Keep a diary. This may be the next step. Writing them in hand is great, but using an app maybe more convenient. I use Daylio where you can track your mood, activities and goals there, as well as add text and up to three photos. Again, the text can be something really short, like «It was a good day. I went to the gym and met up with my friends afterwards» or something more sophisticated like describing one’s dreams. The main idea is still to turn your thoughts and feelings into words. If you make it a habit, it may become quite interesting to describe your day in more detail, as it is to read those notes later. It’s also an excellent memory exercise, especially if you decide to fill in your diary for several days =) When I get tired of keeking my diary in English, I continue in Russian and later switch back again.

Leave comments. A good place to start may be The British Council Learning English website, where you can find tons of exercises of all sorts (grammar, vocab, listening, video, reading, culture etc) divided by levels and with interactive exercises. Each activity ends with a comment section where you can read other learners’ comments and leave yours. To help you, there’s usually a question or two to answer. After this it will probably be easier and less intimidating to leave comments on other resources.

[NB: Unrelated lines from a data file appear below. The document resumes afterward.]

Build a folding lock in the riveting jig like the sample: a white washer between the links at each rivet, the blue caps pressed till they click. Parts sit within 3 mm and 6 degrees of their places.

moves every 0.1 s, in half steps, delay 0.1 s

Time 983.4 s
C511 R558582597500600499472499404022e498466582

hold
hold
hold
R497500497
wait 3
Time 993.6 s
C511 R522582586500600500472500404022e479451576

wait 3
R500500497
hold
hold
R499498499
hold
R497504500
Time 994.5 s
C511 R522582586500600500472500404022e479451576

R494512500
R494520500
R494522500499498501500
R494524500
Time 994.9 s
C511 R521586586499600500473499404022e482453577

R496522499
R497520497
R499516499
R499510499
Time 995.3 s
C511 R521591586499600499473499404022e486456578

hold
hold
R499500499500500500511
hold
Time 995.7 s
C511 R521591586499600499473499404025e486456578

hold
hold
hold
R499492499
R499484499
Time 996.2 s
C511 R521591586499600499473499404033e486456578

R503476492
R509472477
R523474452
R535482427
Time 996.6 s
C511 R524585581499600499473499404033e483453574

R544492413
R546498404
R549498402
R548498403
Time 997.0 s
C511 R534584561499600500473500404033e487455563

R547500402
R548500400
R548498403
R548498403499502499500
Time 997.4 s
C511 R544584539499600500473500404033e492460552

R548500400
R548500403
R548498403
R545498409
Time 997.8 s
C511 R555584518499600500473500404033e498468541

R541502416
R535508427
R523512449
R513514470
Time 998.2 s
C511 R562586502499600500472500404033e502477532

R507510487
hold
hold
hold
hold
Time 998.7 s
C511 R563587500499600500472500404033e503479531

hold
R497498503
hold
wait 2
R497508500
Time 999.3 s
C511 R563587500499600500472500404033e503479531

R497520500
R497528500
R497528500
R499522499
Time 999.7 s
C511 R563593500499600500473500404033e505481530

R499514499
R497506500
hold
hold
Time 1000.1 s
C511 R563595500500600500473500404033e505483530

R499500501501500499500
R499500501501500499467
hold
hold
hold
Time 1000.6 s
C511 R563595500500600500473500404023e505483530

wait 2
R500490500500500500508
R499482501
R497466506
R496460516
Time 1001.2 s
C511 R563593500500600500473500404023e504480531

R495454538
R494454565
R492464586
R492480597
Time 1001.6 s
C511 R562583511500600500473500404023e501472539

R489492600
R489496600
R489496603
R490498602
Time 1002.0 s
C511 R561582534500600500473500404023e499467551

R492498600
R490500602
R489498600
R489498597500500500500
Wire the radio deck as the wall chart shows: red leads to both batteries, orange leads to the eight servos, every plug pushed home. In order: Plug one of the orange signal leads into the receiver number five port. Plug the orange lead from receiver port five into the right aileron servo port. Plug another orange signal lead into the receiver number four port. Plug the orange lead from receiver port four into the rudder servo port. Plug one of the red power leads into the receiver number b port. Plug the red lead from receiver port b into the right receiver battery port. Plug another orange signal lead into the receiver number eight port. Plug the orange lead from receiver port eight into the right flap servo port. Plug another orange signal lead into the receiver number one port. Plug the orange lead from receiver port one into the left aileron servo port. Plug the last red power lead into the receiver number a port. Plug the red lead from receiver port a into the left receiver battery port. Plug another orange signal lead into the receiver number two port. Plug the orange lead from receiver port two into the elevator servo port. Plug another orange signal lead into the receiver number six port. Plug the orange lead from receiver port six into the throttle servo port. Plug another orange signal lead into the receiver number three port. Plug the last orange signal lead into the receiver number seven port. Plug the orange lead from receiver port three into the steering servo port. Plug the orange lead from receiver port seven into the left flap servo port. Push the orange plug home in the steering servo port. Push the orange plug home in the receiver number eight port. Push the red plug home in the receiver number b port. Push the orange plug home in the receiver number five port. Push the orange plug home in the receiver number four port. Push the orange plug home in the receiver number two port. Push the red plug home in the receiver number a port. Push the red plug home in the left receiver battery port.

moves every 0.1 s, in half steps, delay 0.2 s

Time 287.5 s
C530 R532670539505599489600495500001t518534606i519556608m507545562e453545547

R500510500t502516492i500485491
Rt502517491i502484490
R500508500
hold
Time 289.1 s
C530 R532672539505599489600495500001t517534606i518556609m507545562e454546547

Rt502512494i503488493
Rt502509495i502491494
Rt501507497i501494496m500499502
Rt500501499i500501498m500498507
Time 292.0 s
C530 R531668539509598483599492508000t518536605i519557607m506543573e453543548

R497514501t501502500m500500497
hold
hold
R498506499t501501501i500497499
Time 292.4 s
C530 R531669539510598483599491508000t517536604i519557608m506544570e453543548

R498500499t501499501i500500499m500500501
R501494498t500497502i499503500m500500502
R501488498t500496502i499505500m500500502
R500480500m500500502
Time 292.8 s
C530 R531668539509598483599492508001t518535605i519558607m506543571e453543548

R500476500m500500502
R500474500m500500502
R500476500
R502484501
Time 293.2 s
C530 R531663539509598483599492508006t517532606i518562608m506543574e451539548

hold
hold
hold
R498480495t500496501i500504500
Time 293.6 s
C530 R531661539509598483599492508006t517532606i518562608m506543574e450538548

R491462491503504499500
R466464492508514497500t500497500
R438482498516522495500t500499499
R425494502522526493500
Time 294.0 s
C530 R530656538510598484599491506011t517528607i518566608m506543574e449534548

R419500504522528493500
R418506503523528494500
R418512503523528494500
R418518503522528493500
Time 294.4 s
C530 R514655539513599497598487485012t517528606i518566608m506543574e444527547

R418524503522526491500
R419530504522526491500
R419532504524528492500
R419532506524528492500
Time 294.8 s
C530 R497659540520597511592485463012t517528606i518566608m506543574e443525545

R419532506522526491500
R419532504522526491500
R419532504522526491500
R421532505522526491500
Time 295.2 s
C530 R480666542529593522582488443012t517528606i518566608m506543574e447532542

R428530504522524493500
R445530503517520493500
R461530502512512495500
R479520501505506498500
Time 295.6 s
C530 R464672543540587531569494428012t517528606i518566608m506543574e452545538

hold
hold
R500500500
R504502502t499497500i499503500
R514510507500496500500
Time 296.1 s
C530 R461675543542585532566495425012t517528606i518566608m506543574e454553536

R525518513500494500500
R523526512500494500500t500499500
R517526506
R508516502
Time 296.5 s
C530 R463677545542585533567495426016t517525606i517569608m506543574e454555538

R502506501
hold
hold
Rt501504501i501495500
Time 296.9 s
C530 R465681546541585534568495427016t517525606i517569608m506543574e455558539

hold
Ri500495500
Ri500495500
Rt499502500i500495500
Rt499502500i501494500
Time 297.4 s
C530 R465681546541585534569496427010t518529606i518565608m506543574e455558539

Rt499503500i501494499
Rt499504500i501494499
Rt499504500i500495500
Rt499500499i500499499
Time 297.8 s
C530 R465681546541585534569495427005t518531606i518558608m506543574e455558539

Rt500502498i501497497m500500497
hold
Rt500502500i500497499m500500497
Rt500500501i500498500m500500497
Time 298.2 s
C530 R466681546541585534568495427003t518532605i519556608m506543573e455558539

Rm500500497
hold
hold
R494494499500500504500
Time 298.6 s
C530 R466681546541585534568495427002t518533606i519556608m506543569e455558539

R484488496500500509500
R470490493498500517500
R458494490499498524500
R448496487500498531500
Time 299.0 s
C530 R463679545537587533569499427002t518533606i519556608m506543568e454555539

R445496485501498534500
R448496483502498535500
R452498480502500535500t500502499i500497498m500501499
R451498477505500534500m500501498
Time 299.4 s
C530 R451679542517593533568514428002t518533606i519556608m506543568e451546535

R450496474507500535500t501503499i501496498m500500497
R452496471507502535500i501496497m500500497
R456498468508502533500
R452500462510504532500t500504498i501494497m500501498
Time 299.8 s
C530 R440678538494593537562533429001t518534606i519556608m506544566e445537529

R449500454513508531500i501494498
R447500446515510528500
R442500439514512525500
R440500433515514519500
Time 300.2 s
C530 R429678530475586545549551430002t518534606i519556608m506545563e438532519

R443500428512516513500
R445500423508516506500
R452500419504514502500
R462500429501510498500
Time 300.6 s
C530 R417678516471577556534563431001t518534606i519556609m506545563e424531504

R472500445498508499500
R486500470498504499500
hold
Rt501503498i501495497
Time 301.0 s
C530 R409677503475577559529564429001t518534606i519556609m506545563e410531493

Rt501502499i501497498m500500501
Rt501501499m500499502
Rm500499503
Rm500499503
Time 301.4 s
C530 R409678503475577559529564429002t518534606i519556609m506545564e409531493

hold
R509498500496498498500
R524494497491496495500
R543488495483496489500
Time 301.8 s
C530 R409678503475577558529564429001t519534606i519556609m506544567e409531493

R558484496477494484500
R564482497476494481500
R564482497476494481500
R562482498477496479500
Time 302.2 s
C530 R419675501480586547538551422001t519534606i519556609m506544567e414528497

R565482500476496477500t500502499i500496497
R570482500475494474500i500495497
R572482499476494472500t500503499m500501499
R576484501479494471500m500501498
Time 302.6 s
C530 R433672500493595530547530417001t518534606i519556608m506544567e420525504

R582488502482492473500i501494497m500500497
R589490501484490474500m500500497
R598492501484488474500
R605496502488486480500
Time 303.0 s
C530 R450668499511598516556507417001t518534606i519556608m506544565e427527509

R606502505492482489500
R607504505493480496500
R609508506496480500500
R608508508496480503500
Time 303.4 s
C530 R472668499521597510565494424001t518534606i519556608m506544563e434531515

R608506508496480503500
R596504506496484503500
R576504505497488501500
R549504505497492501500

Try postcrossing. How often do you use regular post? =) Don’t you think there’s some magic and a sense of being in a different world when you receive a letter or a postcard? Well, for those who like it, there’s a movement called postcrossing when you send and get postcard to and from people all over the world. Interestingly, at least in Moscow, there’s a special section of “postcards for postcrossing” in book shops. Surely, you won’t have to write much, but if it becomes a hobby, regular writing practice is guaranteed. Here‘s a website to check out.

Blog. Starting a blog/ group of your own may be one small step from commenting on things) I believe that writing with the idea to find an audience is very powerful. There’s more responsibility to write well and proofread your text, but also more opportunities to find like-minded people and engage in interesting conversations with them. But more importantly, it helps to overcome the fear of public writing and have a lot of practice, which may highlight what other aspects of the language are worth looking into and studying more thoroughly.

As a variation of a blog, you can create a group to collect and organise useful information, pictures or videos of what you’re learning. You can then add a summary of what you’ve learnt or comment on your learning process. Here I started a similar group in French. It has only one post for now, but I really like the fact that I can have pictures, videos and my comments on a certain topic in one place (and can use hashtags to sort my posts later).

Solve crosswords. Strictly speaking, this is not writing per se, but it may be a good way to pass the time, practise one’s spelling and retrieve words from memory. There are plenty of apps to choose from, including those for beginners and kids. I’m using the one called English Crossword puzzle and it takes about 5-6 minutes to solve one. For every solved crossword I get bonus stars that I can use later to open a letter or a whole word. So it’s easy and fun.

That’s is for reading and writing. What do you think? What would you like to try? Would you add anything else?